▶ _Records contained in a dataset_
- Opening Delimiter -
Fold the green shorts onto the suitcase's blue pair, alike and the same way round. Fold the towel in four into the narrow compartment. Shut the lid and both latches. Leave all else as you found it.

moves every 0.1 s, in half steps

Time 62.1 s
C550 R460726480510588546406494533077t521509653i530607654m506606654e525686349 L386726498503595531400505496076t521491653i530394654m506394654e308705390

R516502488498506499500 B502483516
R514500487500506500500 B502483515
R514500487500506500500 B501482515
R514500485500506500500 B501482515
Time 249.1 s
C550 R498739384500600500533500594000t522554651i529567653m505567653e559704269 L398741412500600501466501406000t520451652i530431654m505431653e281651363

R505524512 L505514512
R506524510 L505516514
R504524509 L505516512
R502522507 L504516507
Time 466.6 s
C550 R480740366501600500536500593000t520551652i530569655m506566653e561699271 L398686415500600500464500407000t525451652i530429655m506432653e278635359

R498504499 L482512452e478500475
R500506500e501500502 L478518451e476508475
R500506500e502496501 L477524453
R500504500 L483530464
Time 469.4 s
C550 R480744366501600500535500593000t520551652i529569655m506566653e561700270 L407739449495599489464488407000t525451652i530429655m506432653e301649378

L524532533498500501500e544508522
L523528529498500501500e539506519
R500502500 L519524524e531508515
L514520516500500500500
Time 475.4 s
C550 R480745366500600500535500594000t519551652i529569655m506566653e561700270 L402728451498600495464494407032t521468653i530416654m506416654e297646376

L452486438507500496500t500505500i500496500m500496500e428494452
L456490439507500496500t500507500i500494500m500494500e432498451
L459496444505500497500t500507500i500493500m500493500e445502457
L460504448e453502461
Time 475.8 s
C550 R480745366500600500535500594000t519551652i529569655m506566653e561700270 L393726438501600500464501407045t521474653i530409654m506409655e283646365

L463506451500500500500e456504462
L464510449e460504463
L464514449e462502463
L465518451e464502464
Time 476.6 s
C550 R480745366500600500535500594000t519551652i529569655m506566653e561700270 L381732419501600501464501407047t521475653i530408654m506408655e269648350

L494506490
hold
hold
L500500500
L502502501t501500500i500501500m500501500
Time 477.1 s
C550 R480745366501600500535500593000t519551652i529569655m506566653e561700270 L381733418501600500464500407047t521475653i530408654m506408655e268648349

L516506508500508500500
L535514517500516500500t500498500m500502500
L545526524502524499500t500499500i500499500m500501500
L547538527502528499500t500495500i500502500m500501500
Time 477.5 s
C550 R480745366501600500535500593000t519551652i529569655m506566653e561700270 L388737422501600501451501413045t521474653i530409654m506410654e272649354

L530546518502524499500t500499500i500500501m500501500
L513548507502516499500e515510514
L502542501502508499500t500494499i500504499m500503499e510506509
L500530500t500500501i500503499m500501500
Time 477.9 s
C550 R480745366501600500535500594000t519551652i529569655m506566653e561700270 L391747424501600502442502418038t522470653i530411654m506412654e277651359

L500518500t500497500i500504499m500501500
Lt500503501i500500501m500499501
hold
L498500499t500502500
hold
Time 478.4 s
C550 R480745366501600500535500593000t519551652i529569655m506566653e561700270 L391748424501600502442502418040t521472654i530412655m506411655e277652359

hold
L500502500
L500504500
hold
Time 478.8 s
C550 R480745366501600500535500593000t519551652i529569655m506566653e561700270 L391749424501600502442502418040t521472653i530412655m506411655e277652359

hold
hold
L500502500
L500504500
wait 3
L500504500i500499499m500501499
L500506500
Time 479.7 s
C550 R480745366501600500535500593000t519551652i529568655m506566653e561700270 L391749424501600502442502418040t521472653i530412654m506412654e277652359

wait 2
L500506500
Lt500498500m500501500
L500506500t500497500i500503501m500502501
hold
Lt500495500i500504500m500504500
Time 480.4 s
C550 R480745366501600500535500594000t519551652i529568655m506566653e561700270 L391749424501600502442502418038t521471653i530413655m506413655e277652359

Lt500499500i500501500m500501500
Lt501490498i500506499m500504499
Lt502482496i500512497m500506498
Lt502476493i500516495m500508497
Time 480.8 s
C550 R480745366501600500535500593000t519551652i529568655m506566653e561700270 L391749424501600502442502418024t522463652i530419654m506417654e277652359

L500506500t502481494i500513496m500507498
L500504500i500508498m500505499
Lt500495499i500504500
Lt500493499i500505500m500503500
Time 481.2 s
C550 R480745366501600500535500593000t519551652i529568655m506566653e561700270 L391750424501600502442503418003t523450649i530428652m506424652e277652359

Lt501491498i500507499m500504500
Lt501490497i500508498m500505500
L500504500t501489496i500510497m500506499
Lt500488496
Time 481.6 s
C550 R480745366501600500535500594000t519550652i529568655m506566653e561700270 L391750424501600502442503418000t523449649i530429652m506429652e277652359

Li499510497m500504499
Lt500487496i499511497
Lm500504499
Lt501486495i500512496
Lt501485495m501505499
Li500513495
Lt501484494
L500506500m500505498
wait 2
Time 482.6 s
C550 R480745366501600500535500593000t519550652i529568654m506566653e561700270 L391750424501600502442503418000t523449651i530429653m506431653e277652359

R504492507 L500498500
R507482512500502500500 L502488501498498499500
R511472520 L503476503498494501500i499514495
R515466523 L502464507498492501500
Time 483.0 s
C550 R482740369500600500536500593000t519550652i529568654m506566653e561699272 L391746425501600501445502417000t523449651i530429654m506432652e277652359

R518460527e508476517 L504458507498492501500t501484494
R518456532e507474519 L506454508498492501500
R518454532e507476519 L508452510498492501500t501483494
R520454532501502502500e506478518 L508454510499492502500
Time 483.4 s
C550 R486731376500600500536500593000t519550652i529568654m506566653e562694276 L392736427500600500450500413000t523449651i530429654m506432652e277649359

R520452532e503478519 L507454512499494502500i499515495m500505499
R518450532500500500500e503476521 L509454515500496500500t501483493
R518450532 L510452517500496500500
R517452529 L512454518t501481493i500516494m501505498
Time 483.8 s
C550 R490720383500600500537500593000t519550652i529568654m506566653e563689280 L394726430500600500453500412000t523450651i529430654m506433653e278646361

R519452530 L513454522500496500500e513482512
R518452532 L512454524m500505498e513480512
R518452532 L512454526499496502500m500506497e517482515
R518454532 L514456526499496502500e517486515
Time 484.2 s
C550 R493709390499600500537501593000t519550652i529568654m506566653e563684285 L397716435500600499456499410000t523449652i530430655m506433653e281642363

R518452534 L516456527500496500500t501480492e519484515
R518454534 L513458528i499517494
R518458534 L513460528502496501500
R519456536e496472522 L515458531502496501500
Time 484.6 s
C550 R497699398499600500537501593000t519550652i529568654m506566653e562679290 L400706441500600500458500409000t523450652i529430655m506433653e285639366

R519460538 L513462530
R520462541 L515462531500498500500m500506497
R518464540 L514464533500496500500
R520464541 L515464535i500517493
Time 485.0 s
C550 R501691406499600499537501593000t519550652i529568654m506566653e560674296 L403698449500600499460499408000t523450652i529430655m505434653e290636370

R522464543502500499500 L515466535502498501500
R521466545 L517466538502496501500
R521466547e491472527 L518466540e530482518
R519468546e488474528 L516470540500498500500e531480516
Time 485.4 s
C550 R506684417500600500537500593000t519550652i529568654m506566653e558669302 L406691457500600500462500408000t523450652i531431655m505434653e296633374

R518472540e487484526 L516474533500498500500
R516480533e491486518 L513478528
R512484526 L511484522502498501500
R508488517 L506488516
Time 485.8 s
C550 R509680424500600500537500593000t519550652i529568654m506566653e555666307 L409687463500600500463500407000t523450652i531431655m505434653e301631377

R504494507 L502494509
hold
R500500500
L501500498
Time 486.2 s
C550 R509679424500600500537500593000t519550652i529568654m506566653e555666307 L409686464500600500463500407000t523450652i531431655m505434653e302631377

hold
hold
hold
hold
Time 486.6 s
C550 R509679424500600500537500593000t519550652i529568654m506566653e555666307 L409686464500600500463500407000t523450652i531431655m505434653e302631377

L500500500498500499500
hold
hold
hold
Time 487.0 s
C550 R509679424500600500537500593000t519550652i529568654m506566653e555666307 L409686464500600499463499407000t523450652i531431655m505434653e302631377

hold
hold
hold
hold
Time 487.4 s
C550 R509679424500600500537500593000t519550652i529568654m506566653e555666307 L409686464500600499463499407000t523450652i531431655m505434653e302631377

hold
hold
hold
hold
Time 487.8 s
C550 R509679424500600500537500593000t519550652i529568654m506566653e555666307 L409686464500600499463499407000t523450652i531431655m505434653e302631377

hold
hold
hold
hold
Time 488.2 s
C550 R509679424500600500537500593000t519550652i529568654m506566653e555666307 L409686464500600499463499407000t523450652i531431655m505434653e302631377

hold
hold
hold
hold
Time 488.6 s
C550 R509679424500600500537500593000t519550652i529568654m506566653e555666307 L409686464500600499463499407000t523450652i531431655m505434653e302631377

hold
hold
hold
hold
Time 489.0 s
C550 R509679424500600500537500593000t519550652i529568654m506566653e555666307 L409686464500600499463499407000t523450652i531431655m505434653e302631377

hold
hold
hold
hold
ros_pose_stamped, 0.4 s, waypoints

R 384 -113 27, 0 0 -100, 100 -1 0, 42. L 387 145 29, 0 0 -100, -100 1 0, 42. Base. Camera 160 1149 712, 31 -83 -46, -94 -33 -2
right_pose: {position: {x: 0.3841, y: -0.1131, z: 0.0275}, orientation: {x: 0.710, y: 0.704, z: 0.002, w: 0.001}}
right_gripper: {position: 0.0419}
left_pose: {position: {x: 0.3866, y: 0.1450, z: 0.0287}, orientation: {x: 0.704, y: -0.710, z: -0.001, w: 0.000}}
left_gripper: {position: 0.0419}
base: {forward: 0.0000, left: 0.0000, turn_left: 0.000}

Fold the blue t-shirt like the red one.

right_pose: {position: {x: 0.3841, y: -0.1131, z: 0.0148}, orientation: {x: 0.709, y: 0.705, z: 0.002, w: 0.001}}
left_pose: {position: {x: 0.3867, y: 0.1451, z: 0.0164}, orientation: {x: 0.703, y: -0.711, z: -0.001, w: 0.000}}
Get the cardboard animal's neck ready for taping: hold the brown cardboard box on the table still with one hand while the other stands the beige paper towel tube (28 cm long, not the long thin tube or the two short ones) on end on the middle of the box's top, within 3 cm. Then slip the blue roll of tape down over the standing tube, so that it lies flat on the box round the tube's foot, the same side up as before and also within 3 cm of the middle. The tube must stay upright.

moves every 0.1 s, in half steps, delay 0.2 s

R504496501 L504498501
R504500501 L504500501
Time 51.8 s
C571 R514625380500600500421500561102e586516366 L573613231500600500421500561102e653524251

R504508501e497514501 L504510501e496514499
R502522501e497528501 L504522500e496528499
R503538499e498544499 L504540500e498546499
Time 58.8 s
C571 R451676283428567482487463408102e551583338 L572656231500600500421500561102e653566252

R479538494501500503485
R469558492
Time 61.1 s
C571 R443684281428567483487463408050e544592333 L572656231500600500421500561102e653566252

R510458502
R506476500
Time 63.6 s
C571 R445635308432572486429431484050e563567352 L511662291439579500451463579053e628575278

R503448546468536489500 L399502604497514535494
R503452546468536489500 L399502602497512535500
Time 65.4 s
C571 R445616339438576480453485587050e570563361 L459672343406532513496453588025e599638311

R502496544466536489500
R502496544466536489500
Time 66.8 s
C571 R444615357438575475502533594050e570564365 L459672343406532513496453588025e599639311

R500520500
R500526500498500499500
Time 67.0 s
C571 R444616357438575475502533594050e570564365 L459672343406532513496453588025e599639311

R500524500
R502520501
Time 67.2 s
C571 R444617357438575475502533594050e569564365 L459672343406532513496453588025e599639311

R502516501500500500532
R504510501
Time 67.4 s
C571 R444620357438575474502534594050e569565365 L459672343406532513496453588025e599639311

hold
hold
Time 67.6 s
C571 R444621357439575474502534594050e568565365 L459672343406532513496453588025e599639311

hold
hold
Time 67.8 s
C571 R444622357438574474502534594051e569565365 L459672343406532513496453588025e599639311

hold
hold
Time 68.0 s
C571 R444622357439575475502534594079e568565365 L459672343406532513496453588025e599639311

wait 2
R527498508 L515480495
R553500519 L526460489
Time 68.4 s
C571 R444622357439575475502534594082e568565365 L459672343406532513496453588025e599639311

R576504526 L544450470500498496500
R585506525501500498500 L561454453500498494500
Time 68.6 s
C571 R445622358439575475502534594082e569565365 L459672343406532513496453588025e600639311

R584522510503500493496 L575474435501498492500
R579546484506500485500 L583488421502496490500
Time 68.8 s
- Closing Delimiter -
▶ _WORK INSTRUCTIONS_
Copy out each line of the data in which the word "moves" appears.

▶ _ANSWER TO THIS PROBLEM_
moves every 0.1 s, in half steps
moves every 0.1 s, in half steps, delay 0.2 s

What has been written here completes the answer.